Pour les RSSI, les réactions ont été variées sur cette faille avec une discrétion assumée. La plupart des responsables sécurité rencontrés ont été informés très tôt de cette vulnérabilité par les éditeurs de sécurité. Ils saluent cette rapidité dans la diffusion, tout comme la mise à disposition de correctifs même incomplets pour les distributions Linux. Certains avouent avoir attendu un peu pour s’y intéresser. « Il y a eu du buzz à partir de jeudi (date de la publication de la faille) et puis les médias nationaux se sont emparés du sujet, nous nous sommes donc intéressés au sujet. »

Une situation contrastée sur les réponses

Les responsables font donc confiance à leurs partenaires sécurité pour mettre à jour les signatures des menaces dans les IPS (systèmes de prévention d’intrusion) et leur faire remonter les informations sur les évènements de sécurité. Pour beaucoup, cette première barrière a été suffisante et ils n’ont pas constaté une hausse sensible des attaques. Il est vrai que sur les radars des spécialistes de la sécurité, les Etats-Unis représentent aujourd’hui le plus grand foyer d’attaques basées sur le bug de Bash. Si l’information est passée en mode alerte, les RSSI restent encore dans le flou sur la définition de la menace. Ainsi, peu d’entre eux savent qu’il existe non pas un mais 6 bulletins de sécurité liés à bash.

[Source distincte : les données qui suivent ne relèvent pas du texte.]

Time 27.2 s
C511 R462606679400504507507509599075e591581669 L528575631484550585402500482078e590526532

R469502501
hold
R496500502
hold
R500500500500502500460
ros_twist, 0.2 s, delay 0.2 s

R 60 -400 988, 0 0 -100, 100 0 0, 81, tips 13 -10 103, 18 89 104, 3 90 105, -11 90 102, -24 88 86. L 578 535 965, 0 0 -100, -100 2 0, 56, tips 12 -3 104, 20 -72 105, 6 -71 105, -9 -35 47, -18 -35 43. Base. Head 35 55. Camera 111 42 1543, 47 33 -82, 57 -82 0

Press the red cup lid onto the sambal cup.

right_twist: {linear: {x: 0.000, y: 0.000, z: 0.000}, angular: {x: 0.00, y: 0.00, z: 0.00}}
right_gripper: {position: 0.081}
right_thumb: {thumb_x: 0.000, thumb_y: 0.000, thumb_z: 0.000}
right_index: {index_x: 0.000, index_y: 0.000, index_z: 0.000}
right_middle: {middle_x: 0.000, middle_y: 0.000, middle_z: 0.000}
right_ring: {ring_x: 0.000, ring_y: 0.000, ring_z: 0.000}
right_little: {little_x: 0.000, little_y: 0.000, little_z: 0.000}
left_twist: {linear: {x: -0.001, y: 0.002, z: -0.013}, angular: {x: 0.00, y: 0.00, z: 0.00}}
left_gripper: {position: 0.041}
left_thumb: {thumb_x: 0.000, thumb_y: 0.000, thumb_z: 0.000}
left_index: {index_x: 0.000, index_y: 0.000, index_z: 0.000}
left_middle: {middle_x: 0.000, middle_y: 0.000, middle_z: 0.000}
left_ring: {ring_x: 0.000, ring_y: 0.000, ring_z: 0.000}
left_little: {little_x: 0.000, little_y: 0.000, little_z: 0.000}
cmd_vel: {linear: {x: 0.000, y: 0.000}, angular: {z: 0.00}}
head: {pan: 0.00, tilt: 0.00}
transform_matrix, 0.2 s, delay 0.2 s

Face à cette faille, la réponse à la menaces reste très variée en fonction de l’architecture IT de l’entreprise. « Nous n’avons pas de systèmes Linux ou Unix, nous sommes plutôt dans des environnements Windows », explique un responsable sécurité dans le domaine du transport énergétique. Pour certains, la question se règle différemment. « Nos systèmes n’utilisent pas Bash mais d’autres solutions pour interpréter les commandes. » D’autres évoquent des risques minimes. « Nos systèmes ne sont pas sur Internet, il est donc plus difficile d’intégrer un script CGI malveillant sans intervention extérieure. »

Cette bulle de protection reste néanmoins ténue notamment avec des systèmes de plus en plus connectés et selon Cesar Cerrudo, directeur technique de la société IOActive Labs, « un attaquant peut utiliser Shellshock pour exécuter à distance tout type de code sur le système, la faille peut être exploitée pour créer un ver qui va s’auto-répliquer. Ce dernier utiliserait un seul système compromis pour attaquer d’autres systèmes et ainsi de suite, se propageant rapidement sur le réseau et contaminant des centaines de milliers de systèmes en peu de temps ».

La phase audit est amorcée

D’autres sont plus pragmatiques et ont aussitôt commandé un audit de leurs systèmes. « Nous disposons d’un parc comprenant des systèmes Unix et nous avons débuté un audit pour connaître notre exposition à la faille », explique un responsable de la sécurité infrastructure d’un groupe du CAC 40. Une orientation confirmée par les éditeurs de solutions de sécurité. Laurent Heslault, directeur des stratégies de sécurité, précise : «  La vulnérabilité Shell Shock va permettre au moins une chose comme dans le cadre de Heartbleed, c’est de faire un inventaire des solutions et systèmes en entreprise ».

Les grandes banques françaises ont joué la Grande Muette sur cette affaire. Aucun commentaire n’a été donné officiellement sur la faille Shell Shock. Mais les équipes sécurité ont été rapidement sollicitées pour faire une analyse des risques encourus.

Au final, les RSSI et DSI présents aux Assises de la sécurité à Monaco ont adopté une posture oscillant entre attentisme et pragmatisme. La faille, certes âgée de 22 ans, a été diffusée une semaine avant l’évènement et les réponses dans les entreprises peuvent mettre un certain temps dans leur mise en œuvre. Elle aura au moins eu le mérite d’observer les réactions faces aux menaces et de confirmer le lien de confiance avec les éditeurs de solutions de sécurité pour les aider à résoudre ce problème.